So I expect that using:
quantization_param({*conv*}, precision_mode=a16_w16)
would quantize all convolutional layers as 16 bits for weights and activations.

The dataflow compiler user guide says that convolutional, depthwise convolutional, dense and activations support a16_w16 scheme. But the layers that pose the problem are precision_change layers, which are created I suppose by the quantization process. So I don’t think I can manage them.
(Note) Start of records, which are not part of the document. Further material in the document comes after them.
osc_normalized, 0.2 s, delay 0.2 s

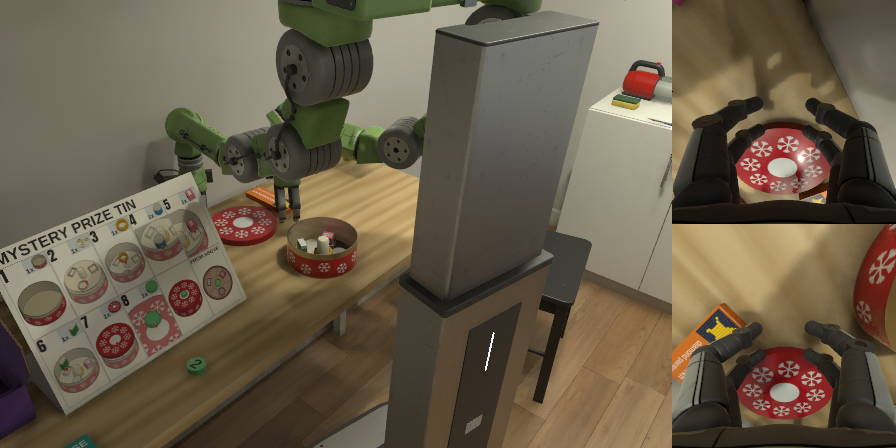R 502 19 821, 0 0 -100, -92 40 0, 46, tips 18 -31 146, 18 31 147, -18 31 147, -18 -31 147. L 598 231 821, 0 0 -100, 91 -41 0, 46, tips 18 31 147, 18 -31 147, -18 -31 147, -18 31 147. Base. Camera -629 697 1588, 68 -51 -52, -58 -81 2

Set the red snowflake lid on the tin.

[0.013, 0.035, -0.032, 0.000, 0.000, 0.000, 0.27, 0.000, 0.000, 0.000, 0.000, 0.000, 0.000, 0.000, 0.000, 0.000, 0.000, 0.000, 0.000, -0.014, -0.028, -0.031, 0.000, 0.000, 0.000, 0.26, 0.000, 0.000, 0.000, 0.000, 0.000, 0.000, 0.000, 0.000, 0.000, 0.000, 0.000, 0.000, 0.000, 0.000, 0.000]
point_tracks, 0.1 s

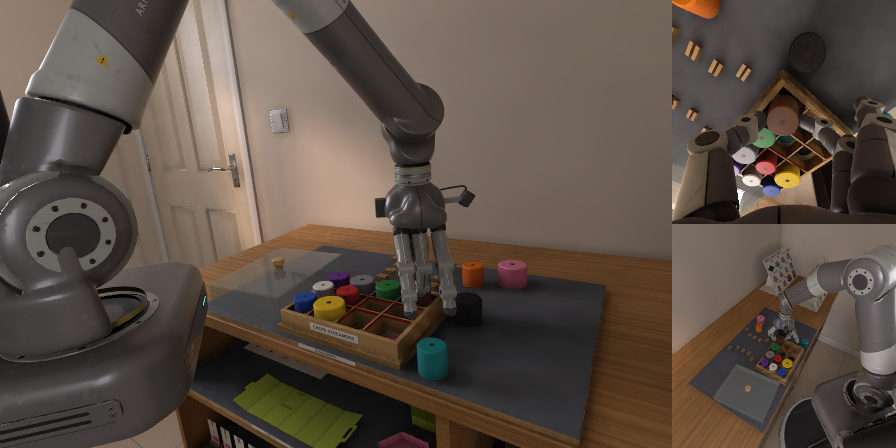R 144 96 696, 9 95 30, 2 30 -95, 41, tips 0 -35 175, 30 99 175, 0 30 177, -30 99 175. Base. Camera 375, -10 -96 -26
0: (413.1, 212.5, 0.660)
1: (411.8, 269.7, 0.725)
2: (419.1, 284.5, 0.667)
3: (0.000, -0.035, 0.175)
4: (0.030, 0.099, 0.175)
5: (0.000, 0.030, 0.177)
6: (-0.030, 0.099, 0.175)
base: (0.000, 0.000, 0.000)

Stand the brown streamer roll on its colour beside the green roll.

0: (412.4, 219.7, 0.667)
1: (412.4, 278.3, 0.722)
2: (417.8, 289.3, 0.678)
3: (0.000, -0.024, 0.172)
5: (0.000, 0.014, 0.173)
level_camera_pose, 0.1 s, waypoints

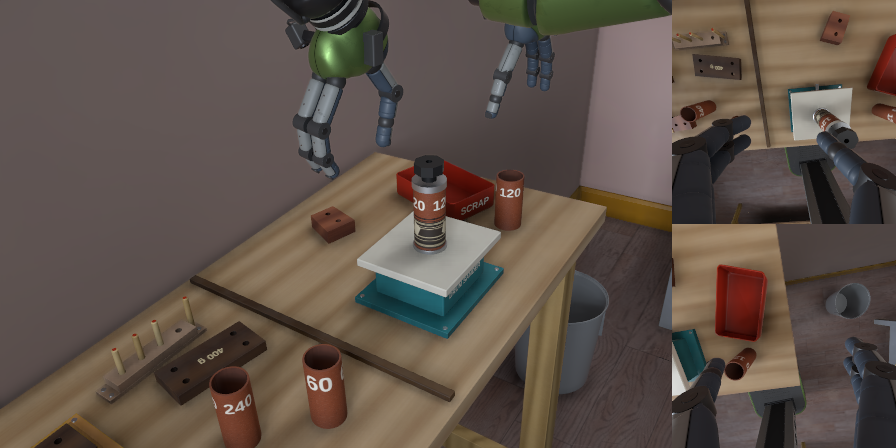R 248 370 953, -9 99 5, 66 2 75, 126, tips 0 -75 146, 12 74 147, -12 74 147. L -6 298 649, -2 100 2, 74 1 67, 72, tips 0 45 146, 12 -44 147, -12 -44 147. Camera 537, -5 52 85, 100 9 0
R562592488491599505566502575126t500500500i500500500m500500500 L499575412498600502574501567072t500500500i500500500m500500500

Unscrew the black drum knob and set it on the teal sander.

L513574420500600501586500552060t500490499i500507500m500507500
I don’t know how to remove any mixed precision settings that combine a16_w16 with a8 activations. I can force activations layers to be quantized on 16 bits as well. But I can’t see the activation layers in the graph:

type: activation
layers:

So, how can I do this?

Actually, there are some activation layers, but they are all softmax:

type: activation
layers: [‘vit_base_patch16_224_unfilt/ne_activation_ew_sub_softmax1’, ‘vit_base_patch16_224_unfilt/ne_activation_ew_sub_softmax2’, ‘vit_base_patch16_224_unfilt/ne_activation_ew_sub_softmax3’, ‘vit_base_patch16_224_unfilt/ne_activation_ew_sub_softmax4’, ‘vit_base_patch16_224_unfilt/ne_activation_ew_sub_softmax5’]

I’ll try with another line in the model_script:
"quantization_param({*activ*}, precision_mode=a16_w16)\n",